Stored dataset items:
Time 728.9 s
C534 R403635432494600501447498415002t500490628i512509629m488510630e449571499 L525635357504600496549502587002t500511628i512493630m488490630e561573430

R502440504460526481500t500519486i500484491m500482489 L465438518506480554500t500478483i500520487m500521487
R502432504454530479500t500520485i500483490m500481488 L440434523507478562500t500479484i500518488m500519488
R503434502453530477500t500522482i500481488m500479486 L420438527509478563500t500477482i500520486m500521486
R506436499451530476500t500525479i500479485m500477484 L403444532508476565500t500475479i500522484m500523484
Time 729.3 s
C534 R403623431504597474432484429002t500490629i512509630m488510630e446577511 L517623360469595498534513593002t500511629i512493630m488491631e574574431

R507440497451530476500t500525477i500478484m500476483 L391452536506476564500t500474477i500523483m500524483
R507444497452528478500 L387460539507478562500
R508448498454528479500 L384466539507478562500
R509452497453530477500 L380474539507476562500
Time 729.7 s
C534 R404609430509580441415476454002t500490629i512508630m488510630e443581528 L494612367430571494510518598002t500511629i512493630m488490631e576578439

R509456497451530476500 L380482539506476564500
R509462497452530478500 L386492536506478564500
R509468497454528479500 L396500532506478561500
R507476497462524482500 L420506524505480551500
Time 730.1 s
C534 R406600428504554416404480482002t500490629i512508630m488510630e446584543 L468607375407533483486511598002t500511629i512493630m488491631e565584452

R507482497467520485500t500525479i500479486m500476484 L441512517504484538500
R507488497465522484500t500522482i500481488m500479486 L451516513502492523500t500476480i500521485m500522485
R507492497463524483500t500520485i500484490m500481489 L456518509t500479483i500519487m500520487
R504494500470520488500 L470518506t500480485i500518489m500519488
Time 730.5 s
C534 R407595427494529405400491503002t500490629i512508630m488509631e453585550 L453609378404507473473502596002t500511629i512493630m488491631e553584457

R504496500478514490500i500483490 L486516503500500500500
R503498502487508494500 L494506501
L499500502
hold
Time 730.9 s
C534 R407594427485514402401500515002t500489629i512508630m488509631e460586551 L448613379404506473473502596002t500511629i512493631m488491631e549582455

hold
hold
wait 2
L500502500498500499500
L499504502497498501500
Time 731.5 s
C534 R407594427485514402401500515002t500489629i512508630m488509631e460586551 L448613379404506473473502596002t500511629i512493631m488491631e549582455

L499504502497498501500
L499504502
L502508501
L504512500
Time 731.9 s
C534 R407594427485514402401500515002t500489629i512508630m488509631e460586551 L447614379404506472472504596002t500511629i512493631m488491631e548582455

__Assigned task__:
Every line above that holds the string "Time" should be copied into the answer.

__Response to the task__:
Time 728.9 s
Time 729.3 s
Time 729.7 s
Time 730.1 s
Time 730.5 s
Time 730.9 s
Time 731.5 s
Time 731.9 s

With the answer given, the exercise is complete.